Comparison of RESP and IPolQ-Mod Partial Charges for Solvation Free Energy Calculations of Various Solute/Solvent Pairs

The calculation of solvation free energies ΔG_solv by molecular simulations is of great interest as they are linked to other physical properties such as relative solubility, partition coefficient, and activity coefficient. However, shortcomings in molecular models can lead to ΔG_solv deviations from experimental data. Various studies have demonstrated the impact of partial charges on free energy results. Consequently, calculation methods for partial charges aimed at more accurate ΔG_solv predictions are the subject of various studies in the literature. Here we compare two methods to derive partial charges for the general AMBER force field (GAFF), i.e. the default RESP as well as the physically motivated IPolQ-Mod method that implicitly accounts for polarization costs. We study 29 solutes which include characteristic functional groups of drug-like molecules, and 12 diverse solvents were examined.
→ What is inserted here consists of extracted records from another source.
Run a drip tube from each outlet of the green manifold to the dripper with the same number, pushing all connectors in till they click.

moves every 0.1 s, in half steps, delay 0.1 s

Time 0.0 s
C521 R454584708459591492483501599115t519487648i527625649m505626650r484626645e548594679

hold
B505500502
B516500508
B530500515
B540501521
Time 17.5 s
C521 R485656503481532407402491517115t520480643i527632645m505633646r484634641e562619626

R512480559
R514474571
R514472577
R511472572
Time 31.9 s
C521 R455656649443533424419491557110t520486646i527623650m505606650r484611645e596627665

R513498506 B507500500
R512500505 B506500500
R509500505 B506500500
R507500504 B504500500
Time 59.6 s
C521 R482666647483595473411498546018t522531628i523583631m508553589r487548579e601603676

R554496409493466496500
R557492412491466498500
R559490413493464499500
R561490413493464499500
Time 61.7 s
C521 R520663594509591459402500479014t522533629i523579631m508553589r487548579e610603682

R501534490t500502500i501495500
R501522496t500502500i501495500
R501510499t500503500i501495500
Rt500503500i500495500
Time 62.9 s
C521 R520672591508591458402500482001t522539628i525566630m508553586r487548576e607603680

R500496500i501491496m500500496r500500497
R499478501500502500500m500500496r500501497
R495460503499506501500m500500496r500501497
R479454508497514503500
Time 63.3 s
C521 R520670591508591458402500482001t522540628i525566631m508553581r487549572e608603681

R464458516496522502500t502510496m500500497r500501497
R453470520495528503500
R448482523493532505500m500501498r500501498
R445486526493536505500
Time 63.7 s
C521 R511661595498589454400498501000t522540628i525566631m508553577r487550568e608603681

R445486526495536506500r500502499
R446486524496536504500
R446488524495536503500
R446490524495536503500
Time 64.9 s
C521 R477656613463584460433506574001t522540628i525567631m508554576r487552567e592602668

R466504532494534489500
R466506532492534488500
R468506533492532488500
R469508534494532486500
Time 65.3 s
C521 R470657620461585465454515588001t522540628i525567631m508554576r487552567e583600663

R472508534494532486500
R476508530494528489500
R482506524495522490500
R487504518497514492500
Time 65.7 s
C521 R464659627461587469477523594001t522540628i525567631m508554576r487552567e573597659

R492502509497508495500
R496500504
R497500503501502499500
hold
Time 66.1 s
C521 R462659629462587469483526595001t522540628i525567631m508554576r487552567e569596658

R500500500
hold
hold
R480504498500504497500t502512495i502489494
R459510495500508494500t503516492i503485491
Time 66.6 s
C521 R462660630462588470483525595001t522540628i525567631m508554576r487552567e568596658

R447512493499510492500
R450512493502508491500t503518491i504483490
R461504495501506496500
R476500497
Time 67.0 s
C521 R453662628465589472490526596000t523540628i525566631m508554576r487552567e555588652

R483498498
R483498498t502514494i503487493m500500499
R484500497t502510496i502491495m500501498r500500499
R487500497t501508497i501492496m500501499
In total, we consider 107 solute/solvent pairs including two water models TIP3P and TIP4P/2005. Comparison with experimental results yields better agreement for TIP3P, regardless of the partial charge scheme. The overall performance of GAFF/RESP and GAFF/IPolQ-Mod is similar, though specific shortcomings in the description of ΔG_solv for both RESP and IPolQ-Mod can be identified. However, the high correlation between free energies obtained with GAFF/RESP and GAFF/IPolQ-Mod demonstrates the compatibility between the modified charges and remaining GAFF parameters.